İzmir Büyükşehir Belediyesi Veteriner İşleri Halk Sağlığı Dairesi Başkanlığı‘na bağlı İzmir Doğal Yaşam Parkı‘na 40 gün önce getirilen altı yavru peçeli baykuş, bakıcılar tarafından büyütülerek doğaya bırakıldı.

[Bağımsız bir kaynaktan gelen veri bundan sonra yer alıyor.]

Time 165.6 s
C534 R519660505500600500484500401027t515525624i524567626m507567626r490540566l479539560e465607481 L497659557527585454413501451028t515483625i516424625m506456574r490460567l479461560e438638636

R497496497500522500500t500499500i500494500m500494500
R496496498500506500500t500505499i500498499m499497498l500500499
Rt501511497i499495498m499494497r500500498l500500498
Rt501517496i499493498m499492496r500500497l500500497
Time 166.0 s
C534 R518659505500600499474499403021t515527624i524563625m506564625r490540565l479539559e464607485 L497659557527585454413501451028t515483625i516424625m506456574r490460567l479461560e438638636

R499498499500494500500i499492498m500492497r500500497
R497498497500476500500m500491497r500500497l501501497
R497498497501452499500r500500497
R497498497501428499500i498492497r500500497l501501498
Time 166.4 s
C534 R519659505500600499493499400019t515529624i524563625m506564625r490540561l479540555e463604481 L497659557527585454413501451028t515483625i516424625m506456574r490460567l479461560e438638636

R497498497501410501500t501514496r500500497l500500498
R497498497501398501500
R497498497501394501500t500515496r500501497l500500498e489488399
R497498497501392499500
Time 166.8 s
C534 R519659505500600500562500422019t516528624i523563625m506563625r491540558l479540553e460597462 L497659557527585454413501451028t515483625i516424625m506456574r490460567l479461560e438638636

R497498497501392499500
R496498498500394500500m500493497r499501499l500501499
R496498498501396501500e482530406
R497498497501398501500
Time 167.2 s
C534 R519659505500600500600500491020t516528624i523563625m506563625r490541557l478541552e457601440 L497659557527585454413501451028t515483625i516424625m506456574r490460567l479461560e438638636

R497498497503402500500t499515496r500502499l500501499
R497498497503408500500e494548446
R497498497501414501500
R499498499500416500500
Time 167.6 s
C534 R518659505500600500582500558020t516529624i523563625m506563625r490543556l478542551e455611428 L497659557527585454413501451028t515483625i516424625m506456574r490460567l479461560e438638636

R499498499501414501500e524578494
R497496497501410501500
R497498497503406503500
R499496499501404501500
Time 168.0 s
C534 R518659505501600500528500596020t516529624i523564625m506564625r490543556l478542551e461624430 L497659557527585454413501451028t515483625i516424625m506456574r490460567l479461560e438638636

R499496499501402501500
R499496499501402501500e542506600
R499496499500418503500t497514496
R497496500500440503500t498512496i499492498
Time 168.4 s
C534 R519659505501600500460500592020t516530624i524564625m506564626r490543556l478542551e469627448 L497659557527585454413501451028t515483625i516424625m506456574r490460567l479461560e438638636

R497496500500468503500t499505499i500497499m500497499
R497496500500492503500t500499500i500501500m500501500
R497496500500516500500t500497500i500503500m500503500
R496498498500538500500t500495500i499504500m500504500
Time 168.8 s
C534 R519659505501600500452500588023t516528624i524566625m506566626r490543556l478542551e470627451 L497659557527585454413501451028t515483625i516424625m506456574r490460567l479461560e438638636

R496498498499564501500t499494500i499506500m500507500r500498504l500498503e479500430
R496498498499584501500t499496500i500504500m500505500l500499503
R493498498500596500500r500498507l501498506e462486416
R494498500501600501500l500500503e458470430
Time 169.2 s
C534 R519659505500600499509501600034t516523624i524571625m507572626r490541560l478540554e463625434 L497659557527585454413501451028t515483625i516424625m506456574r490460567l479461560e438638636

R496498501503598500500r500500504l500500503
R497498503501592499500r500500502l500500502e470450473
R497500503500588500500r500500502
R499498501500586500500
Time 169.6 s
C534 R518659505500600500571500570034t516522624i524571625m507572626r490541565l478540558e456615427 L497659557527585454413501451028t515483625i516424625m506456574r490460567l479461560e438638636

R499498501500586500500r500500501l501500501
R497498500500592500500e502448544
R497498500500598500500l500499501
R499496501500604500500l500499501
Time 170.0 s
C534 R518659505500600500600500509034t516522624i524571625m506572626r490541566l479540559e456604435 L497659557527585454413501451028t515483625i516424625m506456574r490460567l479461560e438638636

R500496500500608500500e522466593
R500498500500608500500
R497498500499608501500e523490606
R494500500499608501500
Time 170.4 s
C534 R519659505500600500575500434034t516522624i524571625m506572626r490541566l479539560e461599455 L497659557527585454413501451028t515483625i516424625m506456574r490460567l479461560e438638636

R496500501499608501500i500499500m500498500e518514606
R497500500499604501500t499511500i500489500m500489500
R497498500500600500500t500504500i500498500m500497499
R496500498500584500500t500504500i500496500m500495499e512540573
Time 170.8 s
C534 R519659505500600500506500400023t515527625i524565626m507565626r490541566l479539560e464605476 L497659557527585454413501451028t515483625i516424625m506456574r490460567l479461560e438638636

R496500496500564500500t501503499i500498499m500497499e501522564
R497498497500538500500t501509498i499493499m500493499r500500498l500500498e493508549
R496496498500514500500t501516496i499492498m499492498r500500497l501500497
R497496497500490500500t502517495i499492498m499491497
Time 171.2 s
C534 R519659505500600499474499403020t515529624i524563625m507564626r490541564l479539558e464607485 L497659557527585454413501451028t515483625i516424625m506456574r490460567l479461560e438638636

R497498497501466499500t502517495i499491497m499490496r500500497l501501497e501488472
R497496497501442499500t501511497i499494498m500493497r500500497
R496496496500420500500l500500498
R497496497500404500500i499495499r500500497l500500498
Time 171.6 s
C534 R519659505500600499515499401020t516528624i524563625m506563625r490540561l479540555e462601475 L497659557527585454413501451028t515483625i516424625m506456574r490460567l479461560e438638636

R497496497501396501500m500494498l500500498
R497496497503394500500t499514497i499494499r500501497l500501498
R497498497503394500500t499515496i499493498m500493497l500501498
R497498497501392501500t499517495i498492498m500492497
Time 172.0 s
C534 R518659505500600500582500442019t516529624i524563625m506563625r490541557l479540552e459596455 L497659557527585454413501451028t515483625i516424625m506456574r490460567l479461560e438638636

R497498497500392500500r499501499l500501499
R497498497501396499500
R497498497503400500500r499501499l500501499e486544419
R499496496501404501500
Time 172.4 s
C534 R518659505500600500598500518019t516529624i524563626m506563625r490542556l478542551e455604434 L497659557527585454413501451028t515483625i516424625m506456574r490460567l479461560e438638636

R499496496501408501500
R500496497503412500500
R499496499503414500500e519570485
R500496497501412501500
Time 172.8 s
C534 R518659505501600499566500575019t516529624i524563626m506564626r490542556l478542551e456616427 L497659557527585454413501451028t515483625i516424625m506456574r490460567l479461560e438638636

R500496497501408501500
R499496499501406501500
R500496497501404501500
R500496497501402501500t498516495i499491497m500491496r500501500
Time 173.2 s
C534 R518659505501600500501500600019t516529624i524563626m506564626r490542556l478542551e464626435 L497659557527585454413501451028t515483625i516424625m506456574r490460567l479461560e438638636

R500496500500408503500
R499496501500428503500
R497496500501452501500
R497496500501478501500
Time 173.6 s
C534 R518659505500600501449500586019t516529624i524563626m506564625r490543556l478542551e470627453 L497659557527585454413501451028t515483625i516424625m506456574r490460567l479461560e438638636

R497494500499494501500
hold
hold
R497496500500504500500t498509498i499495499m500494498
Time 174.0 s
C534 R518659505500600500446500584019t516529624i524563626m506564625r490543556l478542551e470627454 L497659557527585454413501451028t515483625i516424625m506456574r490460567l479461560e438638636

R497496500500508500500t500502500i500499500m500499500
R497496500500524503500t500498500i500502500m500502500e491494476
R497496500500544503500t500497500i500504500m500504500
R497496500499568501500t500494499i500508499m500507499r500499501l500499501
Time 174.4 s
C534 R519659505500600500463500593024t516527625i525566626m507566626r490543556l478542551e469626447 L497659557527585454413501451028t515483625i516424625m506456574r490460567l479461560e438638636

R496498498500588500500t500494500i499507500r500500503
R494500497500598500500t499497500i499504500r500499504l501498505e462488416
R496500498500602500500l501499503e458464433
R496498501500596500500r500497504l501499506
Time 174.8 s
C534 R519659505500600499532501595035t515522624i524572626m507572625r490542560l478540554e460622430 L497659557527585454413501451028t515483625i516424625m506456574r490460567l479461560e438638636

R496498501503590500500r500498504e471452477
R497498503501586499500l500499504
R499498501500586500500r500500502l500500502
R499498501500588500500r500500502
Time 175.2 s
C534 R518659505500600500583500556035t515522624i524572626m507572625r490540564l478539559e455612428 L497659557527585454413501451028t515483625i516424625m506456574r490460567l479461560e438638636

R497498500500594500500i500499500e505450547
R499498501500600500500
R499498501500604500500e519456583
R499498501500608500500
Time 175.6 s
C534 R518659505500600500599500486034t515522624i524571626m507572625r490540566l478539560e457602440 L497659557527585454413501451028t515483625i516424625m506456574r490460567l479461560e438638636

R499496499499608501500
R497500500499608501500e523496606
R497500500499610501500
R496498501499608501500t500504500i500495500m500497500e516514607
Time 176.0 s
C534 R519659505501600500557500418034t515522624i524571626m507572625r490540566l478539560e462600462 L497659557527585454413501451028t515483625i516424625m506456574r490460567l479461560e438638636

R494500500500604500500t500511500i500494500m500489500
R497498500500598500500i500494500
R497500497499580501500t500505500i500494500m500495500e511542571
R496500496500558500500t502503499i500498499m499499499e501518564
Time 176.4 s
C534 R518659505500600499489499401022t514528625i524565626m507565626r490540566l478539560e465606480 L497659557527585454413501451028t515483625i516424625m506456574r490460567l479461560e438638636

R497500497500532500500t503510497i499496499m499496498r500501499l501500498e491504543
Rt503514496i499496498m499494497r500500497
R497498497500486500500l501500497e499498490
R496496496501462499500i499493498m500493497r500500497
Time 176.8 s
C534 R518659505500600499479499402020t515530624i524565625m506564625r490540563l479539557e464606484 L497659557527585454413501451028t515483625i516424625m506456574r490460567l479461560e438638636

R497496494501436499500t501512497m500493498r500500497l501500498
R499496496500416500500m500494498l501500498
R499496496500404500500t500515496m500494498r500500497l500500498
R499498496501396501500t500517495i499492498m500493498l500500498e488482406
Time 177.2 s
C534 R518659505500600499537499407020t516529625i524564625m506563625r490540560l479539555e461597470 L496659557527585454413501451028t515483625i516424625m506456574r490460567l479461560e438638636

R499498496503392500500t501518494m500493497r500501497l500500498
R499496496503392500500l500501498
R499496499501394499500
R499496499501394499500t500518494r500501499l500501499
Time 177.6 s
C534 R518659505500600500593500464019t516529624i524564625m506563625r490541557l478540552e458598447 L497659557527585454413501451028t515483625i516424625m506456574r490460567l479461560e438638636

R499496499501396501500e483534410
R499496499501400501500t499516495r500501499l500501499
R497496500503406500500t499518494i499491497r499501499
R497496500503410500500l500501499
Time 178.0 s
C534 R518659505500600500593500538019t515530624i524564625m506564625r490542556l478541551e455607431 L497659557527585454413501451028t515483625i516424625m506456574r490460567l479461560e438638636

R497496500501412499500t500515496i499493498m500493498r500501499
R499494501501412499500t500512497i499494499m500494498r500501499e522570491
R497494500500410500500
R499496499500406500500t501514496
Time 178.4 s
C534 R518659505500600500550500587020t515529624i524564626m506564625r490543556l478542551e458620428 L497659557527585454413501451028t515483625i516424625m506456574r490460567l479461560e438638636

15 yıldır 126 türde bin 336 hayvana ev sahipliği yapan İzmir Doğal Yaşam Parkı yaralı, hasta ve tedaviye muhtaç halde getirilen yaban hayvanlarına kucak açıyor. Parkta bugüne kadar bin 300 yaban hayvanı iyileştirilip yeniden doğaya salındı.
Doğal Yaşam Parkı’nda görüntülü tanı, operasyon ve tedavi hizmeti verilen kliniğin yanı sıra karantina bölümleri, 24 adet farklı boyutlarda kafes, 3 adet sürüngen terraryumu, yoğun bakım kabinleri, akuatik (suda yaşayan) hayvanlar için 3 geçici barındırma tankı alanları bulunuyor. Bu alanlarda yaralı ve hasta yaban hayvanlara bakım ve tedavi imkanı sunuluyor.

Annesiz baykuşlar doğaya hazırlandı
Peçeli baykuşlar da parkta bakılıp büyütülen onlarca türden biri. Yurttaşların ihbarı üzerine İzmir Doğa Koruma ve Milli Parklar Şube Müdürlüğü tarafından 40 gün önce İzmir Doğal Yaşam Parkı’na getirilen annesiz altı yavru peçeli baykuş Doğal Yaşam Parkı’nda özenle bakıldı ve büyütüldü.
Yavrular, bakıcıların desteğiyle doğal yaşama uyum sağlayacak hale getirildi. Ardından veteriner hekimlerce doğaya salınabilir raporu alan baykuşlar, Menemen Tuzçullu Mahallesi yakınlarında doğaya bırakıldı.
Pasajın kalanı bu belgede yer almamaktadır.